For an Indian, you’re “equal” in most situations, say, until, you walk into the airport. One time, I stood in a security line and was forced to take off several articles of clothing that I knew were not required by TSA regulations to be removed. The white man behind me asked if he had to do the same, and the officer told him that he didn’t. In that split second, it was equally humiliating and infuriating.
It almost feels wrong to complain about that type of racism, when so many minorities in America alone have suffered far worse. I’ve seen news about unarmed Sikhs and Indians being shot for no apparent reason, and the only people that seem to get mad are part of my fellow brown community. It only highlights what the black community has been trying to tell America, through the Black Lives Matter movement, and the racial injustice that they must face on a day to day basis. They’re right; the “all men are created equal” clause suddenly doesn’t apply if your skin is darker, or you’re perceived as different. Yet out of these tragic deaths arises a solidarity that the brown community usually fails to acknowledge: if every minority is being treated as less, we must stand with them.
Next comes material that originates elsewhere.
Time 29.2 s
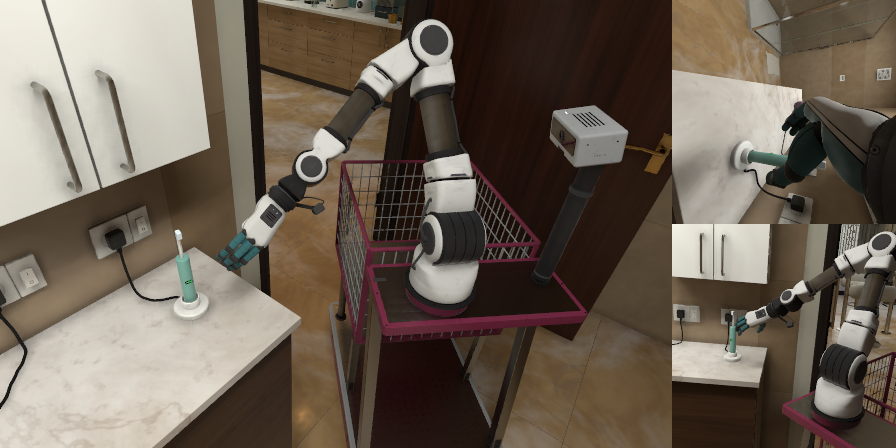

Under Trump’s America, life is different. More of my friends have seen hate crimes. Some people I know bring their passports with them to mundane activities, in case they need to prove their citizenship. All of my brown friends put great care into how they present themselves at the airport – though to be fair, that has been happening since post 9/11, and is not necessarily limited to life under this administration. However, personally, it means that I have never been more aware of my own skin color. Despite being the only brown girl in my grade for the majority of elementary school, I would argue that I am more conscious about my skin now than I was then.
Now, it seems as if being brown means being “un-American”, even though this country was founded by immigrants. Before this election, I had thought that I had finally come to terms with my identity. I was, and am, truly an Indian-American. I realized my physical insecurities all stemmed from having dark skin, and once I recognized that, I decided that being insecure wasn’t worth it. Not if it meant feeling less because of who I am.
I grew up accepting American history as my own – because without it, I have no history. I can’t claim India’s history as my own, especially since I have only ever visited a couple times. My parents immigrated at different points of their lives, and so they each have stories of their own. And, when my aunt pointed out that I would “unfortunately, always be brown,” I understand. I see that even if I grew up embracing a country and its values, for an indefinite amount of time, it won’t embrace me back.
Yet, even under Trump’s America, amidst all chaos, for the first time in my life, I can see people like me on television. I can see comedians telling autobiographical stories – stories that parallel to my own life. I’ve never experienced that before. I see people with skin as dark as mine pointing out the brokenness in the world, in the government, and ending it with a punchline. And if you have never experienced searching for someone, anyone, that looks like you, it’s impossible to explain that type of happiness.